Подобное знание может в какой-то мере помочь нам быть более
внимательными. В идеальном варианте вы могли бы выработать в себе своего
рода чистую внимательность, просветление, которое дало бы возможность
полностью избежать того, что мы теряем в фантазиях, искажении восприятия
действительности и т.п. Можно было бы миновать все человеческие проблемы. Но
знать на своем опыте, что такое затемнение, весьма полезно. Намного проще
наполнить бензином бак своей машины, если вы знаете, где он находится, и
понимаете, что если указатель приближается к нулю, то бензин нужно долить,
иначе вы никуда не доедете.
Определение внимательности как сложного, постоянного сознавания всего
теоретически верно, но настолько абстрактно, что на практике совершенно
бесполезно. Если я, к примеру, погружен в свои фантазии, то переживаемое
мною может быть живым и ярким, однако они блокируют многое другое. Мы
собираемся говорить об очень основательной внимательности -- о точном
восприятии того, что происходит именно здесь и именно сейчас.

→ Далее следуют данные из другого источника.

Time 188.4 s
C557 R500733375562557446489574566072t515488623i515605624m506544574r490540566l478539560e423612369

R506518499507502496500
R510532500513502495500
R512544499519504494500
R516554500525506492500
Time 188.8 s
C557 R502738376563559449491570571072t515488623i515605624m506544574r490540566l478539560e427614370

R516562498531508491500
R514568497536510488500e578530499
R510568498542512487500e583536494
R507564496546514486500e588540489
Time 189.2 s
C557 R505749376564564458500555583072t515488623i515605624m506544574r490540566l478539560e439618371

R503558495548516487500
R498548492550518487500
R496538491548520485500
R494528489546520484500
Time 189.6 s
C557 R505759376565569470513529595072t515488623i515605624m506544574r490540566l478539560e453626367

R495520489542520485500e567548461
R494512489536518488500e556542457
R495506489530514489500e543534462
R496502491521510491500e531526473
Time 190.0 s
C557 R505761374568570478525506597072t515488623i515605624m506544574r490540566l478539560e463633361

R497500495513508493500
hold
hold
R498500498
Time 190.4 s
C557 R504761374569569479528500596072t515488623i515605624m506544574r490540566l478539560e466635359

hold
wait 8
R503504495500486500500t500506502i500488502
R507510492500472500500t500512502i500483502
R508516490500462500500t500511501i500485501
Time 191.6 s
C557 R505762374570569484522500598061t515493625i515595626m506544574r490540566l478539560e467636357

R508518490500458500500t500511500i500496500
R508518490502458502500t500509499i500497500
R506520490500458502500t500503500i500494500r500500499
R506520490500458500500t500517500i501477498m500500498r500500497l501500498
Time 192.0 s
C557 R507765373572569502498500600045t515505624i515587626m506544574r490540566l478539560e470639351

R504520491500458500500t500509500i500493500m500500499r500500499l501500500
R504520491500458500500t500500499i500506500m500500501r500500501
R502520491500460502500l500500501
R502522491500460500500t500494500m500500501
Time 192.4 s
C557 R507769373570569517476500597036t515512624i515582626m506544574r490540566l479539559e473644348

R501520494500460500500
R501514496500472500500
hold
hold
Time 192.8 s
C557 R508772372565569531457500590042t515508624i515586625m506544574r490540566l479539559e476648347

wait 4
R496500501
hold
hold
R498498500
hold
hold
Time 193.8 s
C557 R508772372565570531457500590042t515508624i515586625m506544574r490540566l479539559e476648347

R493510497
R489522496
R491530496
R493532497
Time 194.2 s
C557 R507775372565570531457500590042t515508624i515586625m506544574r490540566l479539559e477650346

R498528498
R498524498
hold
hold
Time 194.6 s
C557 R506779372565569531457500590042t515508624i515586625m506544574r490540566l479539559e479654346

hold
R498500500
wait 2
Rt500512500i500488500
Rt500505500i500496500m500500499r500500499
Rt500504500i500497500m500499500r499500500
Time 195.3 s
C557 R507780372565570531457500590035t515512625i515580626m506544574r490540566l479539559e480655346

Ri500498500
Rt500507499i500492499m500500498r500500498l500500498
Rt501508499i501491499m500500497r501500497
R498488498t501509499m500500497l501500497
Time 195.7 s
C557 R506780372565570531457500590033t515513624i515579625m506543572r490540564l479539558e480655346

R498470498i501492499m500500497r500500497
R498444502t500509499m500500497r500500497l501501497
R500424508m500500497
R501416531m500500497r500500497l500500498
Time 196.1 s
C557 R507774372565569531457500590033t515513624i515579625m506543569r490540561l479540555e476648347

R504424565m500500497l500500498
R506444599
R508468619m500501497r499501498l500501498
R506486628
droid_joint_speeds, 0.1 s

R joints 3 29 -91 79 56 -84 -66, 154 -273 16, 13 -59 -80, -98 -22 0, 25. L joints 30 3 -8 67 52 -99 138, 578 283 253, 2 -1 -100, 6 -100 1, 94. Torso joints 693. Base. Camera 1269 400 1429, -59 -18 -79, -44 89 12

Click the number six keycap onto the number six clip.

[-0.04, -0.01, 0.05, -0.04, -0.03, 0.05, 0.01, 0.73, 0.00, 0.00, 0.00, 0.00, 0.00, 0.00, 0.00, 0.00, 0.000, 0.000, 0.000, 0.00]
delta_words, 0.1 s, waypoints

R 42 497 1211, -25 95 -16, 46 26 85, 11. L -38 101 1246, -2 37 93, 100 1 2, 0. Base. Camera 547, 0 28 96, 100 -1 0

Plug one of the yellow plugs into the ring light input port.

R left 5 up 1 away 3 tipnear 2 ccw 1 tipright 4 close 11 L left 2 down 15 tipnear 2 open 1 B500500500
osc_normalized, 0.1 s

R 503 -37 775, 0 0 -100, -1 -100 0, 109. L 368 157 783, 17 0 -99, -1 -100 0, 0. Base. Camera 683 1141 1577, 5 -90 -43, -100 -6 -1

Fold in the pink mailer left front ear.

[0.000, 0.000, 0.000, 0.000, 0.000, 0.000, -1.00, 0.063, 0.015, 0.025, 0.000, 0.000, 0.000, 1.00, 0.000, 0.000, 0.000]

Обычно мы не очень хорошо сознаем мир вокруг себя, несмотря на то что у
нас достаточно возможностей для этого. Мы обладаем, например, великолепным
набором физических чувств. При близком рассмотрении мы видим, что это
замечательные органы. Если, скажем, вы, обладая нормальным слухом (не
перегруженным слишком большими дозами громкой рок-музыки, что сейчас, к
сожалению, не редкость), войдете в абсолютно звукоизолированную комнату, то
нельзя сказать, что вы ничего не будете слышать. Вы услышите легкий шипящий
звук -- шум молекул воздуха, сталкивающихся друг с другом! Это максимальная
чувствительность, какой только можно было бы желать. Если бы ухо было более
чувствительным, то это шипение заглушало бы все. Все наши органы чувств
невероятно хороши, и все же большинство из нас не замечает множества вещей,
поскольку мы живем "во сне наяву".
Гурджиев говорил: "Человек спит". Он повторял это вновь и вновь, но
затем сформулировал данную мысль в более, как мне кажется, точной метафоре:
"Мы движемся во сне наяву -- опасном сне". Ночной сон вполне безопасен,
поскольку мы просто лежим в постели. Мы не делаем в физическом мире ничего
такого, что навлекло бы на нас беду. Сновидения же наяву вовлекают нас во
множество неприятностей, поскольку мы не находимся в прямом контакте с тем,
что происходит вокруг нас; однако мы действуем и пожинаем плоды своих
действий. Только что прозвенел колокол.
Проговорил наш "стохастический учитель". Быть более внимательным прямо
сейчас, когда колокол только что прозвенел, прийти в настоящее означает для
меня среди прочего то, что я в большей степени вхожу в свое тело. Я стараюсь
быть внимательным и когда говорю, в том числе и сейчас, но это трудно. Так
что когда прозвенел колокол, я начал лучше сознавать свое тело с помощью
некоторых способов. В ступнях и лодыжках, например, появляется иное качество
чувствования, чем в остальной части тела. Я почувствовал пульс в груди.